Abstract

Dr. Graham Betton (this issue) offered a valid critique of our immunohistochemistry (IHC) evaluation of the tissue/cell origin of renal papillary antigen-1 Zhang et al. (2008a), a collecting duct (CD) injury marker, and raised a very important concern related to studies employing IHC in general. He correctly pointed out that our study did not include a relevant negative control for the renal papillary antigen-1 (RPA-1) monoclonal antibody, that is, a matched isotype IgG, thus leading to potential false-positive staining of necrotic proximal tubular cells. Dr. Betton’s concerns prompted us to undertake additional IHC experiments, which we report herein (Table 1and Figure 1).
Our examination of RPA-1 IHC resulted in part from a finding in earlier studies we conducted on the appearance of several novel and traditional biomarkers in urine in response to various nephrotoxicants. In one study (Shaw et al. 2007), we observed a dose-related increase in RPA-1 in the urine of rats treated with gentamicin (Gen), well known as a classic proximal tubule toxicant. Because of this somewhat unexpected finding, we conducted IHC analyses using kidney tissue sections from the same rats to determine the cell-specific origin of RPA-1.
In the IHC analysis by Zhang et al. (2008a), we observed intense positive staining (high degree of dark brown color) using the mAb specific for RPA-1 in CD of the renal medulla and cortex in rats treated with saline, Gen, mercury (Hg) or chromium (Cr), which indicated that the RPA-1 mAb bound to the specific antigen RPA-1, localized in the CD. We also observed moderate brown staining in necrotic cells of proximal tubules. Whether the moderate brown staining in tissue sites other than those (i.e., CD) containing the primary antigen represented binding of the anti-RPA-1 to an RPA-1–like substance or nonspecific binding remained unanswered, particularly since an appropriate negative control, matched isotype IgG, was not included in IHC experiments, as suggested by Dr. Betton. Therefore, we repeated the experiments using such a control to attempt to resolve this question. Since mouse non-specific IgG isotype matched control for mAb was/is not available from Biotrin International, we employed a mouse IgG1from another source (DAKO, Carpinteria, CA, USA). We also repeated the concurrent positive staining experiments for RPA-1 (Table 1and Figure 1).
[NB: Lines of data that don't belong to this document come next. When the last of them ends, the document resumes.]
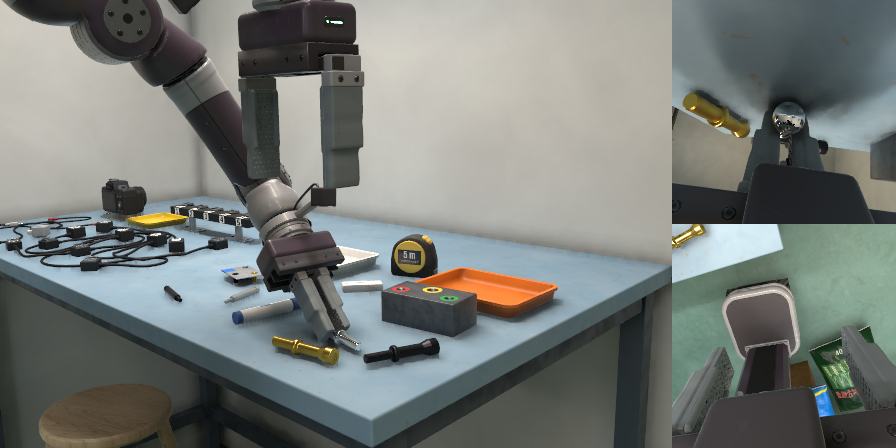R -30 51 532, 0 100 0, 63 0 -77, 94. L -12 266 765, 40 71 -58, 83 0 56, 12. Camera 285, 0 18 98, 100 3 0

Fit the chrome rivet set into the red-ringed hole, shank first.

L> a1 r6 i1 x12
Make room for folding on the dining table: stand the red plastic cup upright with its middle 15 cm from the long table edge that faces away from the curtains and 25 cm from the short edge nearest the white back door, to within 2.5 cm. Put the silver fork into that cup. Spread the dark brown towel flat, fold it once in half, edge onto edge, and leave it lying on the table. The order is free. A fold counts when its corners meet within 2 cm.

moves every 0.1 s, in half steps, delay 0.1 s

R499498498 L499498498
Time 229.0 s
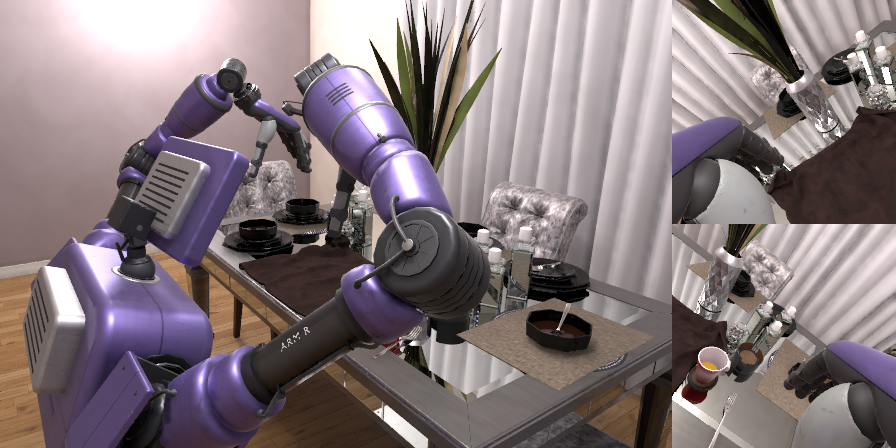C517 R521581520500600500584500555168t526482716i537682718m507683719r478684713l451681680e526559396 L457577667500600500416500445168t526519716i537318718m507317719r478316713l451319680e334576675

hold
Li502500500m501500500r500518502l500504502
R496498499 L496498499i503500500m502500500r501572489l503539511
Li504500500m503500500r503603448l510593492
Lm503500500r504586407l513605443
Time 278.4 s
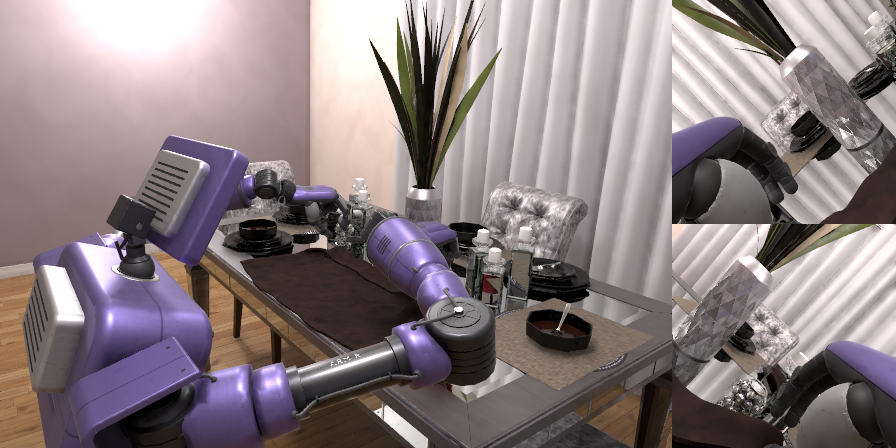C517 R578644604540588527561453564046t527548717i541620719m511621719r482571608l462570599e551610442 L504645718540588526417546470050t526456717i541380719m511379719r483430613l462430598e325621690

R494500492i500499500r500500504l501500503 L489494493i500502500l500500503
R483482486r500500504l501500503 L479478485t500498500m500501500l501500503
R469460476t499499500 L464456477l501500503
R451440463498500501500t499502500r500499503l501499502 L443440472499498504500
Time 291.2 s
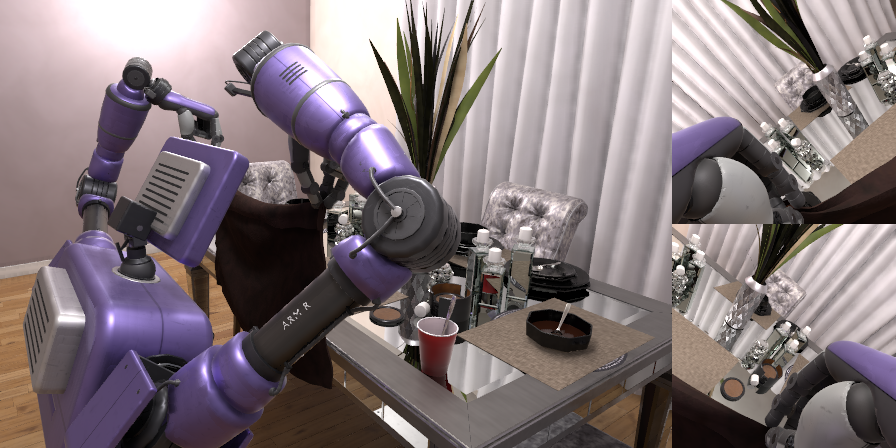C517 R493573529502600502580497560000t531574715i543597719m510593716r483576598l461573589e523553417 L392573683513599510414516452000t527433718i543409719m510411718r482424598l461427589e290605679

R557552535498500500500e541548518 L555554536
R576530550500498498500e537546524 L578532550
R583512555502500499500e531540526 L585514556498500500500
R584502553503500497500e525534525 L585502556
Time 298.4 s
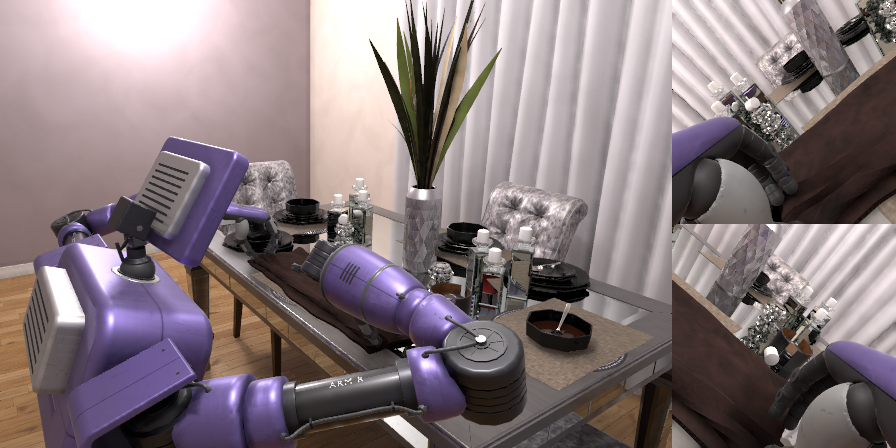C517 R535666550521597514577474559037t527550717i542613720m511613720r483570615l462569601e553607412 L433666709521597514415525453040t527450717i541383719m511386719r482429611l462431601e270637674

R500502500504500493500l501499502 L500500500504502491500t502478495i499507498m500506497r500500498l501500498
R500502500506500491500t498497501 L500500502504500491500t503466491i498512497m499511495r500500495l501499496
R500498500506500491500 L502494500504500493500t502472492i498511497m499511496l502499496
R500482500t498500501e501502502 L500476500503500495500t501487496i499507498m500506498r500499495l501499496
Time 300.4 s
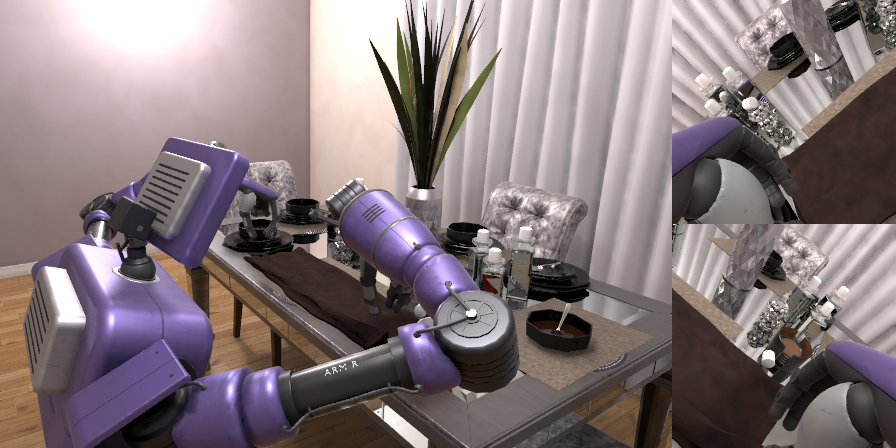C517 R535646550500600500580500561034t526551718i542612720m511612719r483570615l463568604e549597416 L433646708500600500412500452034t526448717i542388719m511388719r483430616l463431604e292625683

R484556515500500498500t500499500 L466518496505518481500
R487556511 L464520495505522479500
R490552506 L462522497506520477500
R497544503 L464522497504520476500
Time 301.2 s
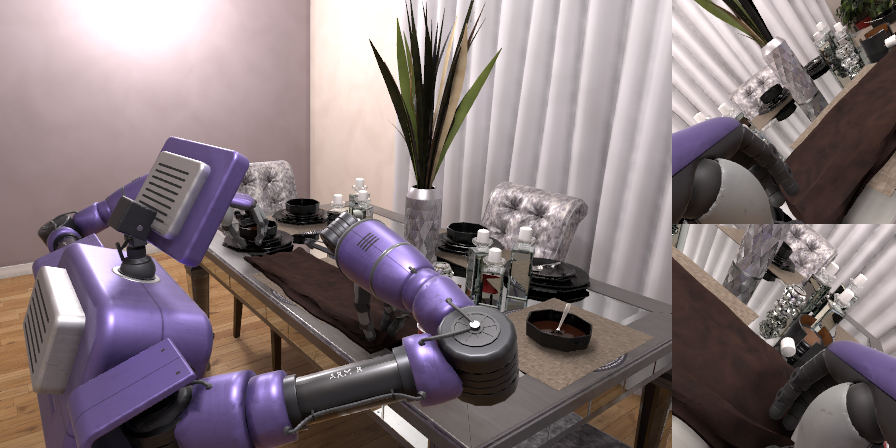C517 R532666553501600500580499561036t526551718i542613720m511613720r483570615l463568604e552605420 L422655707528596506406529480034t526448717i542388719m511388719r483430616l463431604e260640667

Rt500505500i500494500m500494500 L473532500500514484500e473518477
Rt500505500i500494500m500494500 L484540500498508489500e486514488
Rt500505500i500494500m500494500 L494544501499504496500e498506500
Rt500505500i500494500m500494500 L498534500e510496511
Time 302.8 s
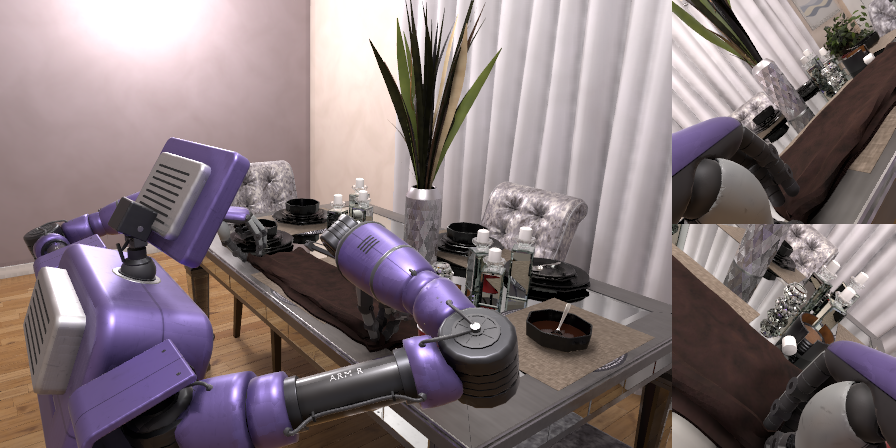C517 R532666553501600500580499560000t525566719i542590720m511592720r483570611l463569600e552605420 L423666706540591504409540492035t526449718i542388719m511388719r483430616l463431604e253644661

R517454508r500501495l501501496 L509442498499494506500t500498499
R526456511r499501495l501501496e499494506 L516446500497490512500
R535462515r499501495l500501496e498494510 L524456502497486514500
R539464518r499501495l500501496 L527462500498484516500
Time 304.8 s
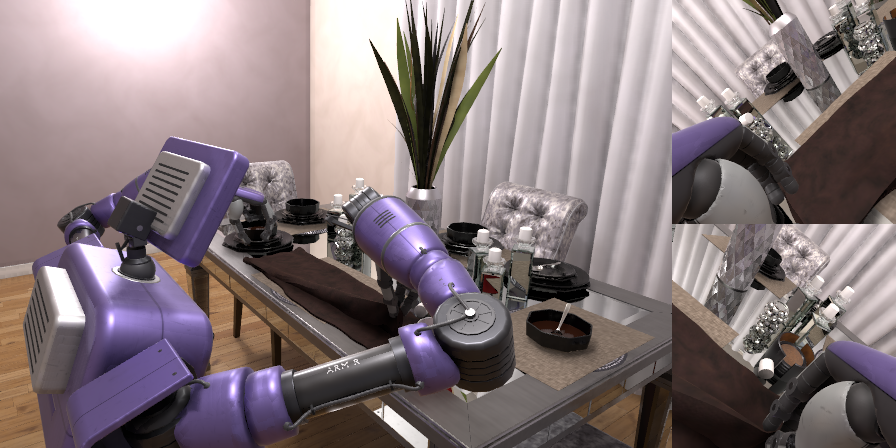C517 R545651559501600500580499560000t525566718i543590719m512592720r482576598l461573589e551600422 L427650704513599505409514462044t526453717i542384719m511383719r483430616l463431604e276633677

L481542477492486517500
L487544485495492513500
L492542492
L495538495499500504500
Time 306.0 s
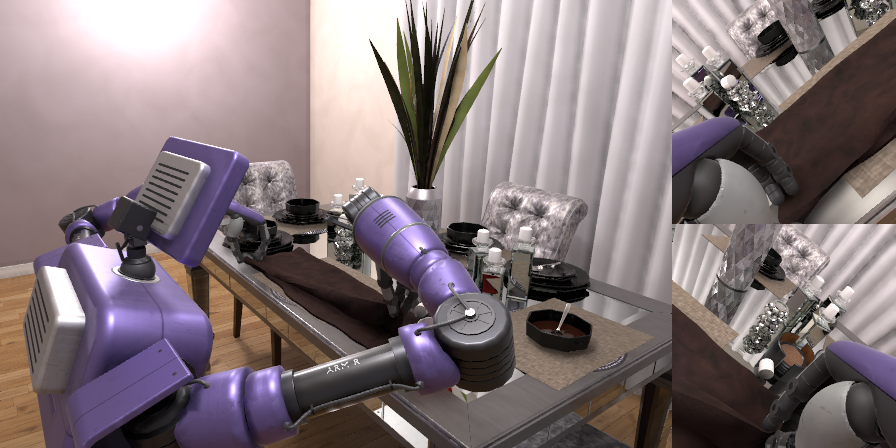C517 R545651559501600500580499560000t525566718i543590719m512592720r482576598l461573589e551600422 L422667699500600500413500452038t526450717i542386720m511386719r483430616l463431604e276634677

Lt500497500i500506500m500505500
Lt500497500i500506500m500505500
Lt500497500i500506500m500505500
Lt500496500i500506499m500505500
In the positive staining experiments, we confirmed the intense dark brown staining indicative of a specific reaction with constitutive RPA-1 in CD located in the papilla, medulla, and cortex. Additionally, in the same experiments, we confirmed that moderate brown staining was located in necrotic proximal tubular cells. This signal, observed in the necrotic cells, does not necessarily imply the presence of the same antigen (RPA-1) as in the CD, but it could represent nonspecific reactivity, since it is presently unknown whether RPA-1 antigens are inducible in proximal tubules. In negative control staining experiments using the mouse IgG1, light brown staining of necrotic cells was observed, which may be indicative of nonspecific binding of the mouse IgG1to necrotic tissue (Table 1and Figure 1). It should be noted, however, that the immunostaining intensity in necrotic proximal tubular cells from the positive staining experiments using RPA-1 mAb was higher than the intensity observed for the same cells in the negative staining experiments using mouse control IgG1. This difference in signal intensity suggests that while nonspecific binding is occurring, there is also the possibility of RPA-1–like substance being present in these necrotic cells. The reasons for the possible RPA-1 reactivity in necrotic proximal tubular cells in the positive staining experiments are not completely known, but it may be a result of anti-RPA-1 cross-reactivity with unknown antigenic determinants (epitopes) exposed in the necrotic cells (Boenisch 2006).
Whether the potential RPA-1 cross-reactivity in necrotic proximal tubular cells in Gen-, Hg-, or Cr-treated rats has immunohistochemical as well as histopathological implications remains an open question for further investigation. This cross-reactivity was evident in necrotic cells in Gen-, Cr-, or Hg-treated rats, but it was absent in normal proximal tubular cells in the same rats, as well as in saline-treated rats (Table 1and Figure 1). Moreover, the positive staining intensity was correlated with the severity of proximal tubular cell necrosis (Zhang et al. 2008a.). Although further work is needed to confirm these results and to determine its mechanistic basis, we hope that the IHC results observed in the present study will arouse other investigators’ attention to this possible RPA-1 cross-reactivity. Other studies in our laboratory have also demonstrated possible cross-reactivity of RPA-1 in injured proximal tubular cells in kidneys of rats treated with doxorubicin or mitoxantrone (Zhang et al. 2008b). Finally, our results of no or little CD injury, proximal tubular cell necrosis, and potential RPA-1 cross-reactivity raise the question of the cellular origin of RPA-1, which is elevated in urine after treatment with agents that damage the proximal tubules.